Poetry Scores' movie Go South for Animal Index: a Fable of Los Alamos will screen 7 p.m. Friday, April 4 in the Liberal Arts Theater, Room LAC 1350, at Southwestern Illinois Community College (SWIC), 2500 Carlyle, Belleville, Illinois.
This SWIC faculty screening is free and open to the public.
Dan Cross, professor of film at SWIC, edited Go South for Animal Index and was one of its directors of photography and camera operators. He also directed many of the scenes he shot. He even makes an actor cameo as a uranium-mining Debased Cog, the movie's zombie-equivalents at the bottom of the atomic bomb effort.
"Dan joined our shoot as a zombie extra, but we soon realized we had the movie-making equivalent of atomic energy on our hands," says Chris King, director, a Granite City native. "He was shooting on every scene we could get him from that day on, and often left alone to direct the scenes he shot. Then, when we were done shooting, we just handed him all the footage, with some pretty spare editing instructions, and let him assemble the movie."
"The edit has taken nearly a year of work, but I was happy to do it because the of the quality of the material," Cross told the Belleville News-Democrat before the film's appearance in the 2013 St. Louis International Film Festival.

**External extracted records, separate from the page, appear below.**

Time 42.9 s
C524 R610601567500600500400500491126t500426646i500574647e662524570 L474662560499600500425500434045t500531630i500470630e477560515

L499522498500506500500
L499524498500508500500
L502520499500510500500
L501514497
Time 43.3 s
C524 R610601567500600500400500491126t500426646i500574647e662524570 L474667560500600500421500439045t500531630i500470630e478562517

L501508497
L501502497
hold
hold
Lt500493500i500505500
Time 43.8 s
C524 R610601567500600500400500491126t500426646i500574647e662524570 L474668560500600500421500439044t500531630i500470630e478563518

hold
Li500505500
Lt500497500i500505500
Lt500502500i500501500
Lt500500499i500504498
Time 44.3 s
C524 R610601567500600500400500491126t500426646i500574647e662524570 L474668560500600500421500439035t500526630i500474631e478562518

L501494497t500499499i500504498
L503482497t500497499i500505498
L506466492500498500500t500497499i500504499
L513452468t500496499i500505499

Cross is sharing director credit with King on the next Poetry Scores movie, Jack Ruby's America, and will also direct photography on that movie and edit it.

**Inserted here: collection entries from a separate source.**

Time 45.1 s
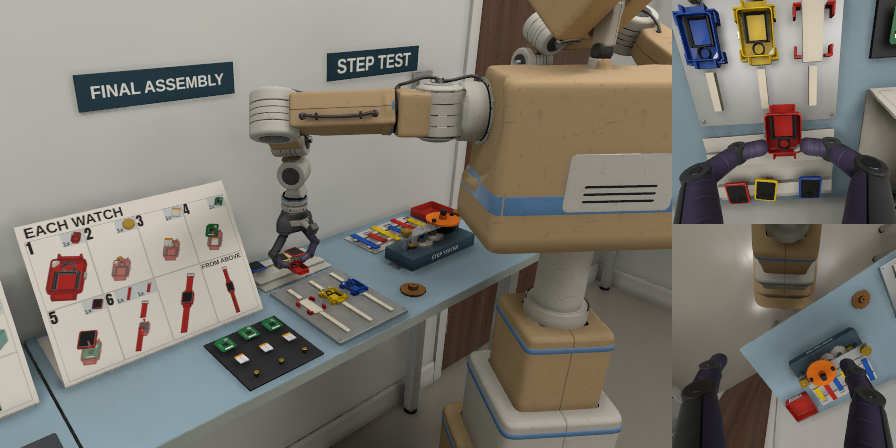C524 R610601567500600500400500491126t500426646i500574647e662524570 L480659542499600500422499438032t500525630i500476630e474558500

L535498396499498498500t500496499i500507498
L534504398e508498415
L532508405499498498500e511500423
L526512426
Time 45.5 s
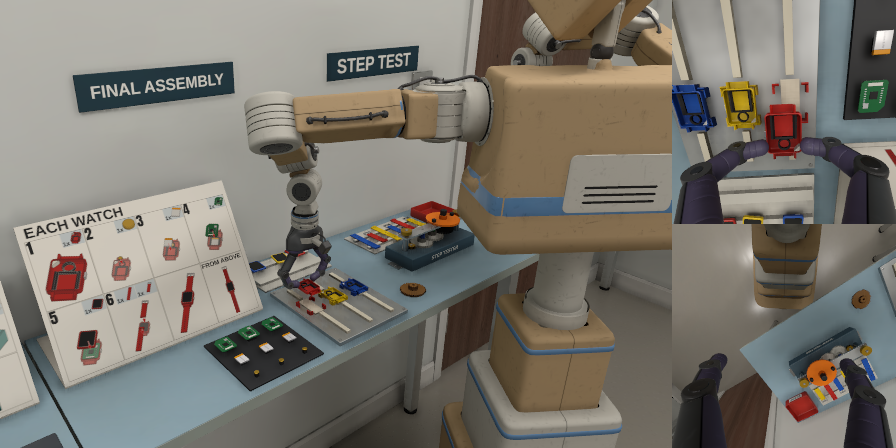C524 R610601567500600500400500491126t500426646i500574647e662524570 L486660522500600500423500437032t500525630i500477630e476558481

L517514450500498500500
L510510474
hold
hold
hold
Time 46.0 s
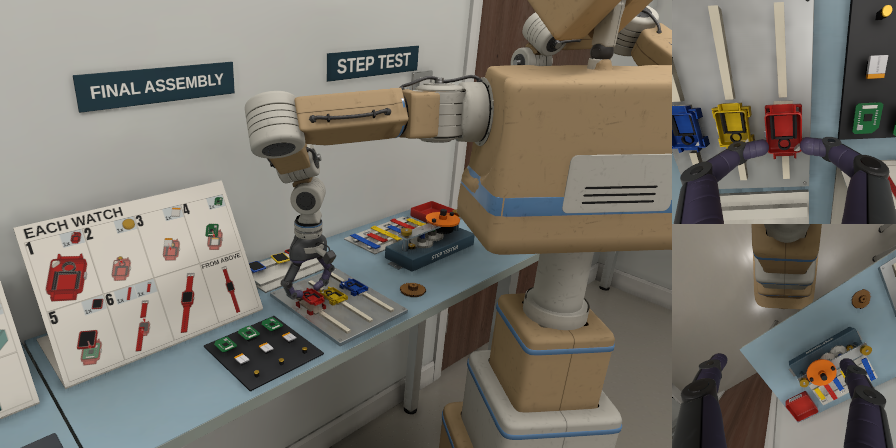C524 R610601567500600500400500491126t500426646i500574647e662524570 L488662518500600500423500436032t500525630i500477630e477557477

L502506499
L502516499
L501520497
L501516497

Cross is an accomplished filmmaker in his own right, including the animated short Dive, which premiered at the St. Louis International Film Festival on the same bill as A: Anonymous by Daniel Bowers, widely recognized as the best independent feature film produced in St. Louis.

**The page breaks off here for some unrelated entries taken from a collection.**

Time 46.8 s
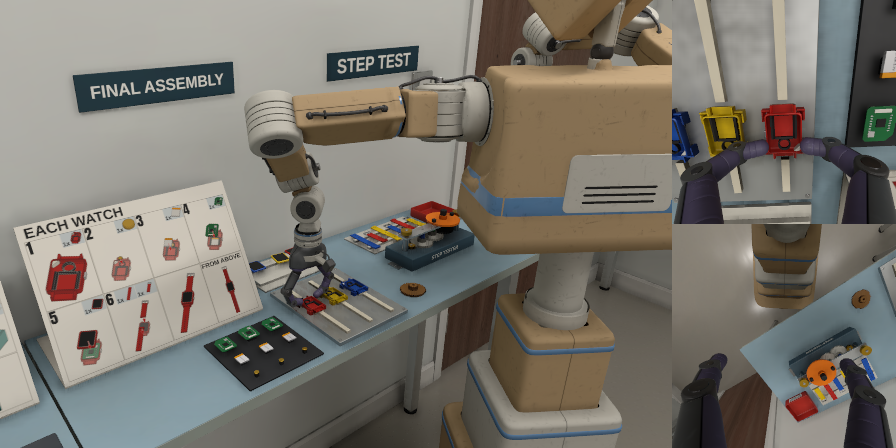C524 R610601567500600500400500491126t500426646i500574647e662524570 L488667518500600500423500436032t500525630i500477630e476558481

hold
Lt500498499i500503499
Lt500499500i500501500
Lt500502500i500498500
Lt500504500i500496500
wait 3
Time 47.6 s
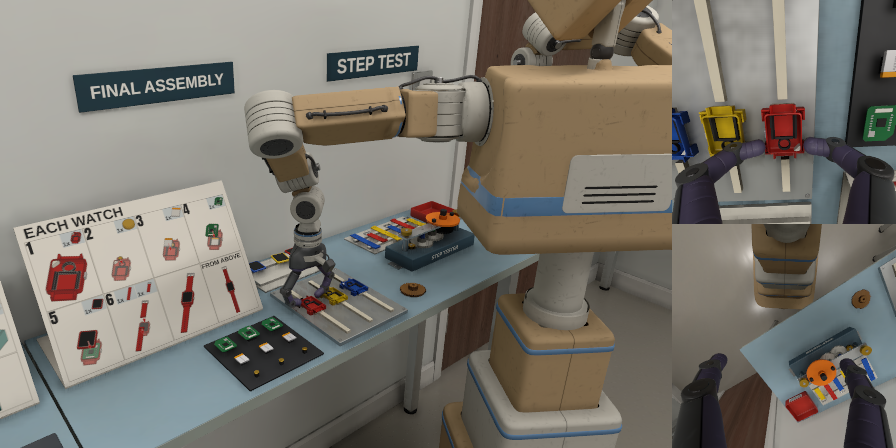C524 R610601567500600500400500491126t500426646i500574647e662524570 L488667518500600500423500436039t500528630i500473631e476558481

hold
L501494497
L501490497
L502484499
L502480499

Go South for Animal Index, a 90-minute feature, will screen with a new short film by Stacy Singh, a SWIC colleague.
Following the screening, Cross and Singh will be joined by Chris King, director of Go South for Animal Index, to discuss their movies with the audience.
A Belleville people note: Chris King played in the band Enormous Richard, which was active in the early St. Louis alternative country scene with Belleville's own Uncle Tupelo. He also was close with Pops Farrar, father of the Farrar boys in Belleville, and produced a record for Pops, Memory Music: Songs and Stories from the Merchant Marine.
DIRECTIONS TO THE THEATER
Southwestern Illinois College is easily accessible by Metrolink. Just take the train east to the College Station stop. When you get off the train, walk straight across campus to the northwest corner, closest to Lowe's and you should see a sign for the film screening.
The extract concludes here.